Linear television is in trouble, no more so than Three.
Papers, whether print or digital, have been fighting a difficult if not losing battle for years.
Stuff has an owner that has tried to sell them. It has not succeeded, and now finds itself with an asset it doesn't want and cannot offload.
How do you think that makes the staff feel?
TVNZ doesn't make money, doesn't pay a dividend and will in some way shape or form be reshuffled into something else involving Radio New Zealand and possibly Maori TV by a Government that's due to make an announcement before the end of the year.
By the way I hope the Commerce Commission is watching all this.
Having turned down a merger between NZME and Stuff, then if Stuff falls over, what would it rather have had?
A turbo-charged NZME having taken Stuff off life support, or even more journos out of work?
Which brings us to the slightly dramatic part of the TV3 story. This is the line often run as to just how vital it is to democracy to have a well-functioning, thriving media.
In TV3's case that is only a tiny part of the equation. When we talk of the media's value to democracy, we really are only talking about news and current affairs which is but one division.
If TV3 folds and Married at First Sight is never produced here again it will not be missed, nor to be blunt will vast swathes of programmes that added nothing to our lives, and far less democracy, apart from mild entertainment for those who chose to watch.
And that is perhaps the hardest truth of all.
As visible as a TV3 demise might be, it in reality is no different to any other business that tried to leverage a product or service in the market place and failed.
TV3 has never really rated. Its noise, its brand, its edgy presence loved by many others in the media who drink at the same Ponsonby bars has clearly never translated into what counts - money.
Media is not a charity, except for news and current affairs which is at least partly a social service. The rest is just commodity - people either want it or don't.
The market in many respects has never been kind to TV3. Look at their history - this is not the first time they have been in trouble.

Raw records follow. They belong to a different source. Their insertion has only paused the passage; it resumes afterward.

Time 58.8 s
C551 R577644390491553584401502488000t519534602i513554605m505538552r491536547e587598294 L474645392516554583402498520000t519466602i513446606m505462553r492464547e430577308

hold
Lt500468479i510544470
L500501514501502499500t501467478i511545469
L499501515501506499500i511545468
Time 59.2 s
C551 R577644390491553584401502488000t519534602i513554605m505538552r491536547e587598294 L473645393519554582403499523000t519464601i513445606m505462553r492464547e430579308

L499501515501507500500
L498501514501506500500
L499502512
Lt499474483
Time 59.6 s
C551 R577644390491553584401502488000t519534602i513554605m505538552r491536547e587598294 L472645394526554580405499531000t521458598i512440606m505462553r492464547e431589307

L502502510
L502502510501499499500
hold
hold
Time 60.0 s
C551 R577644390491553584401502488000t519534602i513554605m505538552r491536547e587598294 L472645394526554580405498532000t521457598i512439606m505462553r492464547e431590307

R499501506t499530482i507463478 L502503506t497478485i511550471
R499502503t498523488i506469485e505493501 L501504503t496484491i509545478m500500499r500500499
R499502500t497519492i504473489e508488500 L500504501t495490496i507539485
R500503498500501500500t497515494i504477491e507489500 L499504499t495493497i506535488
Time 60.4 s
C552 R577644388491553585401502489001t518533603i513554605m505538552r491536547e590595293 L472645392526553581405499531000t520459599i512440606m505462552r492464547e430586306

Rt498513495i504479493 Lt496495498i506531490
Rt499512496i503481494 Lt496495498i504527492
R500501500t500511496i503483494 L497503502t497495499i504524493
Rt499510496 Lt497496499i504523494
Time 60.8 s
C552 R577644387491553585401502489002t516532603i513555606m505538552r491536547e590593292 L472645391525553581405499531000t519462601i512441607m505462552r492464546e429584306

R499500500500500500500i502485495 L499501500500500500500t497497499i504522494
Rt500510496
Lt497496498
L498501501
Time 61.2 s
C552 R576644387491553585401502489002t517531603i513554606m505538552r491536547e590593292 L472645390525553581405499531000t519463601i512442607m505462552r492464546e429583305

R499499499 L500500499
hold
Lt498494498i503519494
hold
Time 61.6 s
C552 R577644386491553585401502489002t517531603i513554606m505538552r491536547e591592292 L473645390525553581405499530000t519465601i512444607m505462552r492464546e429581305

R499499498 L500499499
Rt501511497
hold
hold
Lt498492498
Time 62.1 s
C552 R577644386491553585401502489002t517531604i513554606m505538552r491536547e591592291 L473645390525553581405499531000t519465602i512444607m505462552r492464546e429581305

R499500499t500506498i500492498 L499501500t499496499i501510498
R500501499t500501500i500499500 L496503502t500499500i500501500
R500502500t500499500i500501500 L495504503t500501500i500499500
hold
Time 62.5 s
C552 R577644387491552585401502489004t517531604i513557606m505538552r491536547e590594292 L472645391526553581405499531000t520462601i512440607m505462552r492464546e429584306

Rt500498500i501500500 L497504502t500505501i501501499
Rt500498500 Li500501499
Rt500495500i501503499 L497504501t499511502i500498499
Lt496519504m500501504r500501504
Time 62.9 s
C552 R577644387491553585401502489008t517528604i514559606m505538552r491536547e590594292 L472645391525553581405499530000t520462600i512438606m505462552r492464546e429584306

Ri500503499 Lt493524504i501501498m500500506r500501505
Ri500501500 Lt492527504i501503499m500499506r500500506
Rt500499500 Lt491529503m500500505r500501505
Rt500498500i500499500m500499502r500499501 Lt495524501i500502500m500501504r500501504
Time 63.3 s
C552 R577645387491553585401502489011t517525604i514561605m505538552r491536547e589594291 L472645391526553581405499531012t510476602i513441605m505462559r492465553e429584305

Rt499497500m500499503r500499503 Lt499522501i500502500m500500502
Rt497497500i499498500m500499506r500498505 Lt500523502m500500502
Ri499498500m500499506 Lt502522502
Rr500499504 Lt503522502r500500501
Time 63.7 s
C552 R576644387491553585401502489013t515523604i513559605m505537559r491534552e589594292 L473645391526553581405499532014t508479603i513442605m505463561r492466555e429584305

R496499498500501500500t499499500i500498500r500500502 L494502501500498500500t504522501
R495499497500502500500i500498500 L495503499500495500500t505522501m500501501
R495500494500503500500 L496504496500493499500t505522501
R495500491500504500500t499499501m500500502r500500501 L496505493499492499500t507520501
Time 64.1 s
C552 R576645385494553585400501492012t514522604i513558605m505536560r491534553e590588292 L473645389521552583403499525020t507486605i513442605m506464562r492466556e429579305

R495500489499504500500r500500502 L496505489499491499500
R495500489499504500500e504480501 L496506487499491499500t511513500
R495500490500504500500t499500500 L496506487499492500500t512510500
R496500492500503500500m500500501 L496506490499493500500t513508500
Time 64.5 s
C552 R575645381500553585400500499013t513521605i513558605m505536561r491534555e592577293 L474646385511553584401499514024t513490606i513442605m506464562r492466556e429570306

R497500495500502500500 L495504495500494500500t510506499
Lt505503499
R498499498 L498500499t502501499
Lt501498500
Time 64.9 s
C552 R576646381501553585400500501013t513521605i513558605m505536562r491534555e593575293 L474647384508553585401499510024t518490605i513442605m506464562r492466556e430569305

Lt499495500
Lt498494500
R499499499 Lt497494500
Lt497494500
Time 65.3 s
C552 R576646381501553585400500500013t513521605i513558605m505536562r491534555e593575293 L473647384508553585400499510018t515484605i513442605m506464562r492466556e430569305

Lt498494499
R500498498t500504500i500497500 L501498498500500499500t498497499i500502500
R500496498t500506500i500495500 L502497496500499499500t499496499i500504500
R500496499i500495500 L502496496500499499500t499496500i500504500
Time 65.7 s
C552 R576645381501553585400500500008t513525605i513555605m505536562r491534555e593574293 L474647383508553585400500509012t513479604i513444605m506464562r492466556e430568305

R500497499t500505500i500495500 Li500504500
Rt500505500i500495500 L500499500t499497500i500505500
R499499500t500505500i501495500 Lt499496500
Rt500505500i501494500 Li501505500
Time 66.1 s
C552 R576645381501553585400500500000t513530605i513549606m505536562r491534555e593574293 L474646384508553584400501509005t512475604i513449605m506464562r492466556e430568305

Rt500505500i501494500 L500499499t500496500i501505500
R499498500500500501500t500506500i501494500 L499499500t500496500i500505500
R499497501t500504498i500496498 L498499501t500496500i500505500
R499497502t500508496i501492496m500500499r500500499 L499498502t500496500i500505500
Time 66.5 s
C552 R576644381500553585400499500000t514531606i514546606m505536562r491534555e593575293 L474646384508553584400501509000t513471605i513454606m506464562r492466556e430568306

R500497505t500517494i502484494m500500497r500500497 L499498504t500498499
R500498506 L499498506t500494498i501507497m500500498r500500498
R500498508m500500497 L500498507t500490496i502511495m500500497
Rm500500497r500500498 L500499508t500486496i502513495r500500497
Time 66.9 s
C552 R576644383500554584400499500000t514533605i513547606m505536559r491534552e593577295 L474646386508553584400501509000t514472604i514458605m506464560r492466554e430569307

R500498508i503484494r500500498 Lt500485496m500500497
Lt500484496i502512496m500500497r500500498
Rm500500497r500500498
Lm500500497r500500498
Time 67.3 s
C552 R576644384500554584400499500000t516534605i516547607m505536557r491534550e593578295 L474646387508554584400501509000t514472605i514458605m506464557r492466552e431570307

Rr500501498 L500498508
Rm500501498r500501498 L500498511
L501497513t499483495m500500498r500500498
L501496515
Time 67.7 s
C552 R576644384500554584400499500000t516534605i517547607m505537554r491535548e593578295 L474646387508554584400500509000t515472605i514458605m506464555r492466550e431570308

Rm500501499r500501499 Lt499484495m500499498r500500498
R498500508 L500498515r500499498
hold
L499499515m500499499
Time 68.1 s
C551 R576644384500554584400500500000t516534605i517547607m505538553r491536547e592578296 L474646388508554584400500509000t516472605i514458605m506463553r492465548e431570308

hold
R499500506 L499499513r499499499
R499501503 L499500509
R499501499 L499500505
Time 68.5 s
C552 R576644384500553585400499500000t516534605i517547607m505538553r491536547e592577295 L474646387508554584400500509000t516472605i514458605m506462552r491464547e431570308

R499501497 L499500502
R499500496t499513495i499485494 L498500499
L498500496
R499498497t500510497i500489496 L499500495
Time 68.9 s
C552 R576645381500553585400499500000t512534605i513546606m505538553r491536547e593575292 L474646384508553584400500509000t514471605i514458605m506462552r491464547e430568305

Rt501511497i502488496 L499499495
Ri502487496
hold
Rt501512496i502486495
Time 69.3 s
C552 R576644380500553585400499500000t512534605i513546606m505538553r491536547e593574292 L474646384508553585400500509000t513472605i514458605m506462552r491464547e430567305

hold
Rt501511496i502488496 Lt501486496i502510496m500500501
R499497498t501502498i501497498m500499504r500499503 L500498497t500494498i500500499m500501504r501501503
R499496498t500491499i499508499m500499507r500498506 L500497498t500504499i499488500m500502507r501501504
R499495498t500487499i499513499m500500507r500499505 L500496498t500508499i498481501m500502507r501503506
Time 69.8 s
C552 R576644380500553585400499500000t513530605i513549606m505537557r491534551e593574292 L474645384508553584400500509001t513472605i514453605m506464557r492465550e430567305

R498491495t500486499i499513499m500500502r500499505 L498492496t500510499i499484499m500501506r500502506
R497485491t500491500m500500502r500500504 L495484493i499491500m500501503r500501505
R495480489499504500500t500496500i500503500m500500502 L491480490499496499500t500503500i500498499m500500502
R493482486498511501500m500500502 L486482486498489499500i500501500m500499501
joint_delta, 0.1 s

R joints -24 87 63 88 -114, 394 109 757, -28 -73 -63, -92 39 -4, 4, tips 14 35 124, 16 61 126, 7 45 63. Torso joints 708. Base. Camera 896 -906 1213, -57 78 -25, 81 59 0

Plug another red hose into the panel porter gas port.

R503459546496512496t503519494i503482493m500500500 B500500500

They have tried a campaign of late to blame TVNZ, but my most recent experience with TVNZ involved being on a programme with an audience of 500,000 a night, up against a series of programmes with well under half that, in some cases so much under, that they got cancelled.
That had nothing to do with TVNZ's owner. It had to do with what was put on screen. And that ultimately is how the media works: you give people what they want and if you can do that, you can sell advertising around it, not just to pay the bills, but also make a profit.
That theoretically simple, yet realistically complex equation, has never changed, and sadly TV3 has never really cracked it.